Mardi 4 juin, 9 h 30, sous le soleil drômois de la commune de Montmeyran. Au sol : des marques de sabots des chevaux du haras situé en contrebas. Au loin : la plaine encore verdoyante de Valence. Quand on s'approche, le clapotis des vagues sous le vent du Nord berce nos oreilles, alors que trois joggeuses font le tour du bassin de stockage de Juanon, 1 500 mètres. Pour un peu, on irait se baigner..., mais ce serait bafouer la pancarte qui interdit « pêche et baignade ». En effet, cette réserve de substitution, réalisée en 2005 par le syndicat d'irrigation du sud-est Valentinois, n'a pas développé d'activités ludiques à cause du sous-sol sablonneux, qu'il a fallu solidifier par du ciment et d'une membrane bitumineuse. Mais la création d'une réserve d'une capacité de 700 000 m3 pour irriguer 330 ha a déjà été un exploit en soi. Certes, il a fallu dix ans, mais ce projet est le fruit d'une grande solidarité entre quatre syndicats d'irrigation (lire encadré) : celui du canal de la Bourne (SICB, fournisseur d'eau), celui du sud-est Valentinois (SISEV, qui a créé la réserve), et ceux des utilisateurs des zones de Crest-nord (SICN) et d'Allex-Montoison (SIAM).

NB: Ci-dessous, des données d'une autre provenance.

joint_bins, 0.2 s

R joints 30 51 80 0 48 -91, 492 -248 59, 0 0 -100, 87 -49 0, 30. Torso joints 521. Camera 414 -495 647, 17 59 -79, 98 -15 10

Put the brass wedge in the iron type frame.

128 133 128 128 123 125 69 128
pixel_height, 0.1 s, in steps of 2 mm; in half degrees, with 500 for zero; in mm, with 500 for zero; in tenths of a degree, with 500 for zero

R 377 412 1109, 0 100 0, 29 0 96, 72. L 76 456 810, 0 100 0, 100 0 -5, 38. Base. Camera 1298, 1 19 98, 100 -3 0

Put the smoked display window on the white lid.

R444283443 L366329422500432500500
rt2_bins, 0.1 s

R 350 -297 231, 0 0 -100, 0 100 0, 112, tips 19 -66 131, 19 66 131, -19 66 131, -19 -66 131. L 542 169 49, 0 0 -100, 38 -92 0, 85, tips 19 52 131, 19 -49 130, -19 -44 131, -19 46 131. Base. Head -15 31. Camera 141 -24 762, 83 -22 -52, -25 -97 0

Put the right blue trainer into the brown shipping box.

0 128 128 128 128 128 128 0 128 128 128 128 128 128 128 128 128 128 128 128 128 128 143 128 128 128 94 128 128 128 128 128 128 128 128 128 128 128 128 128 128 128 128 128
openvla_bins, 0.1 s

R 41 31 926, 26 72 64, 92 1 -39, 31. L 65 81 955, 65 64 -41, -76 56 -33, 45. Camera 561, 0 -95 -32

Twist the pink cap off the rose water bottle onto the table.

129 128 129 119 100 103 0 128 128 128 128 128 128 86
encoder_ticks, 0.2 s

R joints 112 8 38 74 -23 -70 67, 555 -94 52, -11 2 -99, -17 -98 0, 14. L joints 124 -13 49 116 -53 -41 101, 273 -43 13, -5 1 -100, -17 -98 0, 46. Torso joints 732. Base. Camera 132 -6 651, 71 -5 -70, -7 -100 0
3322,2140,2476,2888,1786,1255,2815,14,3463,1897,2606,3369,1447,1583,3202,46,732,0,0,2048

UNE ÉPÉE DE DAMOCLÈS TOUS LES ÉTÉS

Une solidarité qui répondait à une situation difficile pour les irrigants. « De juillet à août, trois années sur quatre, le débit de la rivière Drôme était inférieur au débit réservé et l'irrigation était interdite par le préfet quatre jours par semaine », se rappellent Jean-Paul Crouzet et Hervé Peyrard, agriculteurs et vice-présidents du syndicat d'irrigation drômois. Après l'échec de plusieurs projets de création de retenues « pour des raisons environnementales », l'idée est de transférer l'eau d'un bassin versant qui ne subit pas de restriction, à un autre. Le SISEV a ainsi construit la réserve de Juanon, afin de stocker l'eau de la rivière Bourne de l'automne au printemps, pour alimenter l'été, en aval, les syndicats SIAM et SICN qui prélevaient avant dans la rivière Drôme. « Au final, cette réserve permet juste de maintenir un étiage correct à la rivière Drôme et une activité agricole, sans création d'hectares irrigués en plus, précisent les agriculteurs. L'irrigation, c'est une assurance récolte. Cela nous permet de sécuriser les rendements en production de semences (tournesol et maïs notamment), plantes aromatiques, ail, oignon et grandes cultures, et d'être moins sensibles aux restrictions estivales d'irrigation, qui varient, selon le climat, de 20 à 60 % tous les ans. Nous pouvons maintenant irriguer sept jours sur sept, tout en respectant les arrêtés sécheresse. Mais outre ces restrictions, en 2017, le volume prélevable en vallée de la Drôme sera réduit de 40 %. Grâce à Juanon, la baisse ressentie sera de seulement 15 %. » Pour résorber ces 15 %, deux autres projets sont à l'étude. Mais pas de réserve cette fois, plutôt un agrandissement d'infrastructures existantes.

BÂTON DE PÈLERIN

Pour y parvenir, l'expérience de Juanon pourrait bien servir. En 1996, avec leur bâton de pèlerin, ingénieurs, élus et agriculteurs, convaincus du bien-fondé de cette réserve, partent battre la campagne. Visionnage d'un film, discussions avec les riverains dans les villages concernés... « Agriculteurs et non-agriculteurs locaux ont appuyé le projet. Au moment de la construction de Juanon, dix ans après, il n'y a pas eu de contestation, » se souvient Léo Chovin, président du syndicat du sud-est Valentinois, qui était à l'époque de la construction maire de Montvendre (à 6 km de Montmeyran). Pas dupes pour autant, tous précisent que ce projet a peut-être aussi été accepté « grâce » à l'échec d'un gros projet voisin de 11 millions de m3 à usage multiple, proposé en même temps.